The Ingestion framework supports reception and storage of incoming data files to a “landing zone” from which it is available for processing. The framework consists of several microservices:

  • Producer:
  • Source Data systems are the entry point for all data that is to be ingested. Source Producers will be developed to extract and to post their data sets and/or requests to transfer data sets. It receives data in a variety of formats (for example: XML, CSV, binary, or by URI reference) through a variety of protocols (for example: HTTP/REST, SFTP Kafka/JSON).
  • In addition to extracting payload information from the source systems to the Landing Zone, each producer instance extracts metadata relating to the request.
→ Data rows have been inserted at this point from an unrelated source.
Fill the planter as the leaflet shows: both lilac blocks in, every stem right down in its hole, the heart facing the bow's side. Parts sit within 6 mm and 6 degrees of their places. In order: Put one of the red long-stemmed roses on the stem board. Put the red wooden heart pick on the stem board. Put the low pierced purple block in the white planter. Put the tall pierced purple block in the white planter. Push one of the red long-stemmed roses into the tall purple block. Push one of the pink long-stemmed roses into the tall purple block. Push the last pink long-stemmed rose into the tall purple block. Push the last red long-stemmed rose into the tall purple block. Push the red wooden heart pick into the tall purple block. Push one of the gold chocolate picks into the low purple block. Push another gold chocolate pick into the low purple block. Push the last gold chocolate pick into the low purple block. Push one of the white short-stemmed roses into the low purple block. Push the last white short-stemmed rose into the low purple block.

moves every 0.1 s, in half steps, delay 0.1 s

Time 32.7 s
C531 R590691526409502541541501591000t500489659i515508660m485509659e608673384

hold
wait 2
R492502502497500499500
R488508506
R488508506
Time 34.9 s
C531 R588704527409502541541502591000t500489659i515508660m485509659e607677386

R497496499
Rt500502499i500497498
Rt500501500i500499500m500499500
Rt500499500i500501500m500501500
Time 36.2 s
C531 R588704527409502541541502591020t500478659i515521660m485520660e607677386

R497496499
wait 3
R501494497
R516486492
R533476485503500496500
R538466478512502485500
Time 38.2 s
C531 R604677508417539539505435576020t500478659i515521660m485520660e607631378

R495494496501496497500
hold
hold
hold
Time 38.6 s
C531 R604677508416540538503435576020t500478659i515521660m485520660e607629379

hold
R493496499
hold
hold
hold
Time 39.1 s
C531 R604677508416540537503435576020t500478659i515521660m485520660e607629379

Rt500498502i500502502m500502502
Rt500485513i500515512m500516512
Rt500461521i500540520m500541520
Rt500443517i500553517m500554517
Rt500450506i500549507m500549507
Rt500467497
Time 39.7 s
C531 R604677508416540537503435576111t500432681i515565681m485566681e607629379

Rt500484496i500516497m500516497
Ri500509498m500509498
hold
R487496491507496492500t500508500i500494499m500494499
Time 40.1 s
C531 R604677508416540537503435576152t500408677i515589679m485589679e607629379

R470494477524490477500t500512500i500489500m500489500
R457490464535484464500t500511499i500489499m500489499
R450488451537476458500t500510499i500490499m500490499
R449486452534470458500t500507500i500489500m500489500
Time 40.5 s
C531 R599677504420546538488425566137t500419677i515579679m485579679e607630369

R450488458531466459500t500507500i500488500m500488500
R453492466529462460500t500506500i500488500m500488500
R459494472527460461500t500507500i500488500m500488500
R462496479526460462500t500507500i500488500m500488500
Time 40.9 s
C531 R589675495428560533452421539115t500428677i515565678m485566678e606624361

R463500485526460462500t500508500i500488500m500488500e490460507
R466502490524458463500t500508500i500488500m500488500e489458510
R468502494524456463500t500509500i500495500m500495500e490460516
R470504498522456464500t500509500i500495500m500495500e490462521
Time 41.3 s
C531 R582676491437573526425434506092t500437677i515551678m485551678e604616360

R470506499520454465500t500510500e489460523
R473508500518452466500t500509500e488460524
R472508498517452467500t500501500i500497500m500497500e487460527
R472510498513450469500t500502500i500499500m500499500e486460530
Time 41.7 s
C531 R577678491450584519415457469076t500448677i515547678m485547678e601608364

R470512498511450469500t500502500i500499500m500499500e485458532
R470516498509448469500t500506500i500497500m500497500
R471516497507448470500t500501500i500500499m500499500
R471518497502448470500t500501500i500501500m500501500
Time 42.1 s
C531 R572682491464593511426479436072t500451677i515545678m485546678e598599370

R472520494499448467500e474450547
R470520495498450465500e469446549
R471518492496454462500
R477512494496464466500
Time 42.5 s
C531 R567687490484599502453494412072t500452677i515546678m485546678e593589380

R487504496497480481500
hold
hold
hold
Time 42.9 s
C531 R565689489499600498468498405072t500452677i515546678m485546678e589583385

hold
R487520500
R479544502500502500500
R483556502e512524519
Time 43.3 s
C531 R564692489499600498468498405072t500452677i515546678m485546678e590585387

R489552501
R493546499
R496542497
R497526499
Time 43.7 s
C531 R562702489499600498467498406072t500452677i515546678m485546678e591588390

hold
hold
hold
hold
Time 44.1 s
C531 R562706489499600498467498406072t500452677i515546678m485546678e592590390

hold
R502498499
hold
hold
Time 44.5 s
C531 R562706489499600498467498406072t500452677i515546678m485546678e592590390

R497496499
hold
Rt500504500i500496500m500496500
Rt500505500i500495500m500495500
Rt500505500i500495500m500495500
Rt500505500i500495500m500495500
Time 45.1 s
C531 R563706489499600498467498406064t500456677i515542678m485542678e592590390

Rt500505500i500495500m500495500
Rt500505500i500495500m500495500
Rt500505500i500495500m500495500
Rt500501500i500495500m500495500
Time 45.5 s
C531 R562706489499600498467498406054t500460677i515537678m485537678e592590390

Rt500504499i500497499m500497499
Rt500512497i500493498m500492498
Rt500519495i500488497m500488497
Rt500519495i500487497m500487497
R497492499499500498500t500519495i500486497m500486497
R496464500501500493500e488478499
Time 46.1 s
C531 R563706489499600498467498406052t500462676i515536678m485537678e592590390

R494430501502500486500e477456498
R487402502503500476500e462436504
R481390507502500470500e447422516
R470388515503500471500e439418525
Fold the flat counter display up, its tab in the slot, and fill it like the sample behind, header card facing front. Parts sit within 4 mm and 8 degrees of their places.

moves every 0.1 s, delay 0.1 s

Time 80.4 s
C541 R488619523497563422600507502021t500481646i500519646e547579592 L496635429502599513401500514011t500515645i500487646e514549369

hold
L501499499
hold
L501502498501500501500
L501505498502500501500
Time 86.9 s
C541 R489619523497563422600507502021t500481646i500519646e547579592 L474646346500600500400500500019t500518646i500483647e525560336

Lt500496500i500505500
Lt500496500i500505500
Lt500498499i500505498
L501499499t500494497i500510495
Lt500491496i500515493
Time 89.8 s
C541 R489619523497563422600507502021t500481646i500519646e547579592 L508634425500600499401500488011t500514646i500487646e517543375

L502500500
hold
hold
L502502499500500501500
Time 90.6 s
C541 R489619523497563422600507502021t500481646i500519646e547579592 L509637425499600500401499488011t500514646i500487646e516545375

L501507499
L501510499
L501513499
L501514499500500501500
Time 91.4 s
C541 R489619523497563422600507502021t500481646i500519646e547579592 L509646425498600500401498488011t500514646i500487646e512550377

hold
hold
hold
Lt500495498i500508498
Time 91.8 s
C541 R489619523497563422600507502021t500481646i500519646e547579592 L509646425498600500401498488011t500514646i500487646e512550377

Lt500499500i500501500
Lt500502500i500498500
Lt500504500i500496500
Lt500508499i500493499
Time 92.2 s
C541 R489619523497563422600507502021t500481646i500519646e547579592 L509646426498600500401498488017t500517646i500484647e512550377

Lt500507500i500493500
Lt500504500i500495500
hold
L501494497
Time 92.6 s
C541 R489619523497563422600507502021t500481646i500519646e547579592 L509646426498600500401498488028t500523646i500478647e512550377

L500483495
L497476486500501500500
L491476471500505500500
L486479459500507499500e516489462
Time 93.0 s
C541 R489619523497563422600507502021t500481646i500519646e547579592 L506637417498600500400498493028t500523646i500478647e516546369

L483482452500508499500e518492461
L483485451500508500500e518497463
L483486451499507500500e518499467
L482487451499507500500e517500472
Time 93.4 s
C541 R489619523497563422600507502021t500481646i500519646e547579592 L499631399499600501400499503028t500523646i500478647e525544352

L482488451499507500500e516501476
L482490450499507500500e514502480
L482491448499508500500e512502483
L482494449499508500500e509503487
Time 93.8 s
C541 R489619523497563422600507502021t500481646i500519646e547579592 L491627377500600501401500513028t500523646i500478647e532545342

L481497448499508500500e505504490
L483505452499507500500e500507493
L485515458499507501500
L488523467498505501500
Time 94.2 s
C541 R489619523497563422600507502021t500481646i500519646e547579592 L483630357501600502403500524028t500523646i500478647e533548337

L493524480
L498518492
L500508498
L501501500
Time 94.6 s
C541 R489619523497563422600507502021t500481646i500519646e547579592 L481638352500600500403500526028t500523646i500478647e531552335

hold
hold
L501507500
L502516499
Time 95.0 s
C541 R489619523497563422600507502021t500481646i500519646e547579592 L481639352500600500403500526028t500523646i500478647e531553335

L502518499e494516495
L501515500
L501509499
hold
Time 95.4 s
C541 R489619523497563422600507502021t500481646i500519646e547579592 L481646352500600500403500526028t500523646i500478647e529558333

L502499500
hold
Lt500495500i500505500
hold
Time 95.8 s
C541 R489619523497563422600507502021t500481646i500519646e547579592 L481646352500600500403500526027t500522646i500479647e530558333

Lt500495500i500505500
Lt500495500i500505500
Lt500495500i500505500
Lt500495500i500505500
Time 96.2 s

Further, data type and validation classification information is also extracted if it is part of the request URI.
  • Each Producer instance logs each request to “some enterprise providence service”. On completion of processing, if a failure occurred (for example: the payload is missing information), the request is logged into the Exception Service. This is part of the processing of ensuring full tracking of successful and failed processing.
  • Messages successfully processed are put into a standard Ingestion Framework message format for downstream processing. These messages are output to a message queue that is configurable, that will be read by the next microservice in the ingestion workflow.
  • Consumer:
  • Consumer is a simple, configurable, message-driven microservice for transferring data from point A to point B.
  • It stores data to long-term, durable storage for subsequent processing (Staging Zone).
  • The Consumer Service (NiFi processor) listens for requests on an inbound queue. Each message represents a request to copy a blob (payload of data) from a source location to a target location. The source and target locations are configurable The specific process for determining the source blob name and the destination blob name from the metadata request are also configurable via the transfer service plugins.
  • After successful completion of the copy from the source location to staging zone and the archive zone, the consumer service posts a new message on the configured outbound queue as a notification to any interested parties to indicate that the resource is available in the new location.
  • Checkpoint:
    • Checkpoint service is a microservice that updates and conveys the outcome of the processing of an Ingestion F) to the Provenance service. Both successful and failed processing IMF notify the Checkpoint service. Checkpoint updates the IMF (see Checkpoint IMF classification below) and posts the updated message to Checkpoint outbound Provenance service's message queue.
    • Checkpoint service currently supports configurations for the ingestion pipeline and for the Data Processing Framework (DPF).
    • For ingestion pipeline processing Checkpoint service listens for messages on an inbound message queue and posts modifications to the IMF to the outbound Provenance and Regulator message queues.
    • For the Data Processing Framework (DPF) configurations, messages are posted to Checkpoint's secure HTTPS endpoint by Kylo, as well as the aforementioned outbound queues.

Processing Framework

This framework is responsible for validating the data, parsing and converting it to a Relational Format, and adding a Hive Schema to it.

  • Validate:
  • Validation determines if data has any exceptions and pushes validated data to the core zone.
  • Exception service is a microservice indicating that an error occurred and conveys the error to the Checkpoint and Provenance services. When an ingestion step fails, the message is posted on the inbound Exception service queue, and then the Exception service posts the update.
  • Exception service currently supports configurations for the ingestion pipeline.
  • For ingestion pipeline processing, the Exception service listens for messages on an inbound message queue and posts modifications to the Provenance message queues as well as the secure HTTPS endpoint for Kylo.
  • Flatten & Schema:
  • The flattening process parses the data (XML unbundling, or mapping of text fields and keys) and puts the fields into Hive columns with hive data types (because Spark reads Hive Tables faster).
  • This creates the new Hive Schema.
  • If exceptions occur, interfacing is with the same exception service identified in Validate, and the same processes are followed.

Access Framework

This framework is responsible for validating the data, parsing and converting it to a Relational Format, and then adding a Hive Schema to it.

  • Transform:
  • Transformation Services in this example is for future use and is not part of the scope beyond the processing framework identified above.
  • Conceptually, data mappings can be generated with NiFi and executed and monitored by Kylo.
  • Application Views:
  • Hive/Presto Views should be created to provide specific data access protections in addition to the other security measures being put in place (for example: Encrypted files in flight, Kerberos, Ranger Policies and Vormetric Transparent Encryption, and Files at rest). This limits what can be retrieved by individual users.
  • Semantic mapping to application specific requirements can also be generated here, which can represent logical mapping that occurs during access and not during the traditional ETL phase of processing.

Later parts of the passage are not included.